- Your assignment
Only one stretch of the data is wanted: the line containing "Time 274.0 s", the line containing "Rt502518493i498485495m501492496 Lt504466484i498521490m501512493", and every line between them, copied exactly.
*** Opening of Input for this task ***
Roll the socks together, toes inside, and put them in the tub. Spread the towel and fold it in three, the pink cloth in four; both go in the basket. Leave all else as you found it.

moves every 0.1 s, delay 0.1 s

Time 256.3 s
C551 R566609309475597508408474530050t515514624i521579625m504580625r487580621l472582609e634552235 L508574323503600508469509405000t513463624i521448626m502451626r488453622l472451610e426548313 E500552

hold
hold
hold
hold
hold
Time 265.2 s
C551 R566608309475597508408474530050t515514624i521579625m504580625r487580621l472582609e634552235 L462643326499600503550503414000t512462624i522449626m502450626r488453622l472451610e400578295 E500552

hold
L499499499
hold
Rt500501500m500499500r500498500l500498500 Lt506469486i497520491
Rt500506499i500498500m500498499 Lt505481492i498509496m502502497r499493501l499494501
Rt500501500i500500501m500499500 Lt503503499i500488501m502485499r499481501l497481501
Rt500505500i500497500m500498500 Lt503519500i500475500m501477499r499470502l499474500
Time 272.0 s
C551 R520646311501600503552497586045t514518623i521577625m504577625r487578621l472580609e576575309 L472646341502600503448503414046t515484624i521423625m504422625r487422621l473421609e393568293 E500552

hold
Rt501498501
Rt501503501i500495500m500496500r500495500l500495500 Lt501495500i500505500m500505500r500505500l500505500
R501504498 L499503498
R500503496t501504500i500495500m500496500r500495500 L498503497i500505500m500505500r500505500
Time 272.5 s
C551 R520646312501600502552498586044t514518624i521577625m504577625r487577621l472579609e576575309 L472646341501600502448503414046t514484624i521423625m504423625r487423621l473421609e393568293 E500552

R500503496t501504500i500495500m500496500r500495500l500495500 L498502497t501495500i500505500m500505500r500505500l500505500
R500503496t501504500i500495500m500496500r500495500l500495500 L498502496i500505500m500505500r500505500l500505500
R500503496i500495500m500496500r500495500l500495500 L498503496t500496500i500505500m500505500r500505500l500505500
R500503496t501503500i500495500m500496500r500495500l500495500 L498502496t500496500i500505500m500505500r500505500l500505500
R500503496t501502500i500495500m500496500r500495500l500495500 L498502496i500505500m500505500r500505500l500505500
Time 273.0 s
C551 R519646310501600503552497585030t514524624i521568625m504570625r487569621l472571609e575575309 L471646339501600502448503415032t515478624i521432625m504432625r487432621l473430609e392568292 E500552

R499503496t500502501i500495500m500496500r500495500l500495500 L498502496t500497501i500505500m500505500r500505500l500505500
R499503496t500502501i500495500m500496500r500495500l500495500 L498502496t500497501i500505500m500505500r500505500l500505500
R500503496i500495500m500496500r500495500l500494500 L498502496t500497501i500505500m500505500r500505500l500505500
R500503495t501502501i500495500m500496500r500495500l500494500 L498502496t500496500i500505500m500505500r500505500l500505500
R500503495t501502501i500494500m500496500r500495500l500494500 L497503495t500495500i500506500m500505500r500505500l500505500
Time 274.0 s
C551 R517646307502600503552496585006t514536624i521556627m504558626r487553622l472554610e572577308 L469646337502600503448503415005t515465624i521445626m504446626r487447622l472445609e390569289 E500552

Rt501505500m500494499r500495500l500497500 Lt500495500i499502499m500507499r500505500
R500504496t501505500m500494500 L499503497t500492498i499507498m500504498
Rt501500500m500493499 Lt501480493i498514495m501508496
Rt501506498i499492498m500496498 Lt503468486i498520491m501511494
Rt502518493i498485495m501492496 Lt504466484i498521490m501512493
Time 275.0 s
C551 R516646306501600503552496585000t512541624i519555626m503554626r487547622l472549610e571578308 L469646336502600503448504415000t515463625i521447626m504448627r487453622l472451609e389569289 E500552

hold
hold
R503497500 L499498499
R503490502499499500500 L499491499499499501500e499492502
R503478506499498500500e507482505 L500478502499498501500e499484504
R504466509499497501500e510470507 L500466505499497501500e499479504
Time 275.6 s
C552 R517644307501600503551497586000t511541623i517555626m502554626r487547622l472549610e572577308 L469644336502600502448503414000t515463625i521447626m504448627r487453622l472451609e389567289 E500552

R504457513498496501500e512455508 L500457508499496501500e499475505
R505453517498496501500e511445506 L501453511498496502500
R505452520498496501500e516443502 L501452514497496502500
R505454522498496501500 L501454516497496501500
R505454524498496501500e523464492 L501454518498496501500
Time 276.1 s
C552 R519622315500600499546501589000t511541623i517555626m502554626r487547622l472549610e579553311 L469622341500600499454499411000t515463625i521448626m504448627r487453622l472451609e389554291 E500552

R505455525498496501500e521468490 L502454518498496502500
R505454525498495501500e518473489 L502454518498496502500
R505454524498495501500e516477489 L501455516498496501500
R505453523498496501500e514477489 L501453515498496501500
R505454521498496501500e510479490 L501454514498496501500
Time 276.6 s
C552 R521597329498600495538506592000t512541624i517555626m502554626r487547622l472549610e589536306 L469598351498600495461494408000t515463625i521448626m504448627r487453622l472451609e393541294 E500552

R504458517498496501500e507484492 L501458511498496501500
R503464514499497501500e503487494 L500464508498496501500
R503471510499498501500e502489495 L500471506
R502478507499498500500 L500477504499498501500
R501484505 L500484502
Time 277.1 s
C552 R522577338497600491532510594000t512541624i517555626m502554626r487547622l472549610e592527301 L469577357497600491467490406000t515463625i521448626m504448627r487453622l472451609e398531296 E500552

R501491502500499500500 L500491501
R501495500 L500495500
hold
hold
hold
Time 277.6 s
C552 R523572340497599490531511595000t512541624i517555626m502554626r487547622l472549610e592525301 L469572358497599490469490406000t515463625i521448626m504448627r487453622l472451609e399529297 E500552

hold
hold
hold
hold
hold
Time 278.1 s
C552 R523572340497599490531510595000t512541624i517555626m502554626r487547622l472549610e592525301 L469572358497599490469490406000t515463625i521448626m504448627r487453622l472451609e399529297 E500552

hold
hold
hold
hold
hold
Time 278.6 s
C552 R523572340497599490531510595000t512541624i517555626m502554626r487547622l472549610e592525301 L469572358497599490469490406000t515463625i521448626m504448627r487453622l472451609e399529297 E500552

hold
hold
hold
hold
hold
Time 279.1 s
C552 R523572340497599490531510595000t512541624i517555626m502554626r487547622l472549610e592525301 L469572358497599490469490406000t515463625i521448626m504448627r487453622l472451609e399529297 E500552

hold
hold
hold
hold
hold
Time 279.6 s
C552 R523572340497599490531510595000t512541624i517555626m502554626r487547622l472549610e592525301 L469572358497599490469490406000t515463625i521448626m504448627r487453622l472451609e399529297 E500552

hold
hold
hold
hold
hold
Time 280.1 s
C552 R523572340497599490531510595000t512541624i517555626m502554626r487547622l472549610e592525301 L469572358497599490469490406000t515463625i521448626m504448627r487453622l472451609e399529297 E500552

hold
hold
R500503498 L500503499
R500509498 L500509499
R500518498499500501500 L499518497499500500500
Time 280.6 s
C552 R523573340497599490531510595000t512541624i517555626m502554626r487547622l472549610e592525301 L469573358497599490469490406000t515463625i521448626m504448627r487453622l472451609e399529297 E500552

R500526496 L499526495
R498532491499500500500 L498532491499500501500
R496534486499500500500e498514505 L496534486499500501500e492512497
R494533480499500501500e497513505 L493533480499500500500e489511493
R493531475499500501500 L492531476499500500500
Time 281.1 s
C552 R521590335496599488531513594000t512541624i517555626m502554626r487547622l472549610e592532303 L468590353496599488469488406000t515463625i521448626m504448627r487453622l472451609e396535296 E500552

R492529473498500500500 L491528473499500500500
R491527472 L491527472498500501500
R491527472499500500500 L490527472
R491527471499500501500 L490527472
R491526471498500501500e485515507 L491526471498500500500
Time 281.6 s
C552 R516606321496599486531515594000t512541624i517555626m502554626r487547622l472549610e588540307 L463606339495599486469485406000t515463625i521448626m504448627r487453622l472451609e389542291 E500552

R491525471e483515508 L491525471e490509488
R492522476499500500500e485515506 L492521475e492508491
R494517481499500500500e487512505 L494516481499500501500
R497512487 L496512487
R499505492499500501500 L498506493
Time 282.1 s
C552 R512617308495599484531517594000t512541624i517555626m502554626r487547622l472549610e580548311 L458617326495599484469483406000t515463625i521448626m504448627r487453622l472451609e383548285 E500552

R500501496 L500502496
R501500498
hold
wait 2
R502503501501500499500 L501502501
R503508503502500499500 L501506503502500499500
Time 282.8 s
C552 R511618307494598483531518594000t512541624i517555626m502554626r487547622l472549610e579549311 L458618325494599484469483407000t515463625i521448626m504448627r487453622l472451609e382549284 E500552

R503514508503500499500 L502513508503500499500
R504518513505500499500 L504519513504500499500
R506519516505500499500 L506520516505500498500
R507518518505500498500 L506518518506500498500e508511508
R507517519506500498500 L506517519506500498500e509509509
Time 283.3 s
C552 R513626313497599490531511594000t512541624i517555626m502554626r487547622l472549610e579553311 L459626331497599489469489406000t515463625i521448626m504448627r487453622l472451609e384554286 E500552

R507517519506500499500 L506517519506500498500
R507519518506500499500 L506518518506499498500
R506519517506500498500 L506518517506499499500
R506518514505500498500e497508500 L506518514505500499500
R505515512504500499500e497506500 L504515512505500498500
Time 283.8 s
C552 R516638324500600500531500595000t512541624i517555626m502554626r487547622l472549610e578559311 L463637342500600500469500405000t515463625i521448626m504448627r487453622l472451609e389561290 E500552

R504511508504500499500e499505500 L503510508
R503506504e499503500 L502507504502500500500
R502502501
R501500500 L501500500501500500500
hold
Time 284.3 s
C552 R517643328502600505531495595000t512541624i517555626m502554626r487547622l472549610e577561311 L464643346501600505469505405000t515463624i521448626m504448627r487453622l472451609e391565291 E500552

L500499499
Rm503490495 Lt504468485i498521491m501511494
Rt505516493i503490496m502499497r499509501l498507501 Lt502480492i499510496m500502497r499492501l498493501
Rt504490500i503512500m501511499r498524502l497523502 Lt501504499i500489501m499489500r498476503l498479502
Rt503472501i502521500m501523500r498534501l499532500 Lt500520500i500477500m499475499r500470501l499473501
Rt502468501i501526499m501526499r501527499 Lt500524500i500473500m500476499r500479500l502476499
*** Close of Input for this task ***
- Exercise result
Time 274.0 s
C551 R517646307502600503552496585006t514536624i521556627m504558626r487553622l472554610e572577308 L469646337502600503448503415005t515465624i521445626m504446626r487447622l472445609e390569289 E500552

Rt501505500m500494499r500495500l500497500 Lt500495500i499502499m500507499r500505500
R500504496t501505500m500494500 L499503497t500492498i499507498m500504498
Rt501500500m500493499 Lt501480493i498514495m501508496
Rt501506498i499492498m500496498 Lt503468486i498520491m501511494
Rt502518493i498485495m501492496 Lt504466484i498521490m501512493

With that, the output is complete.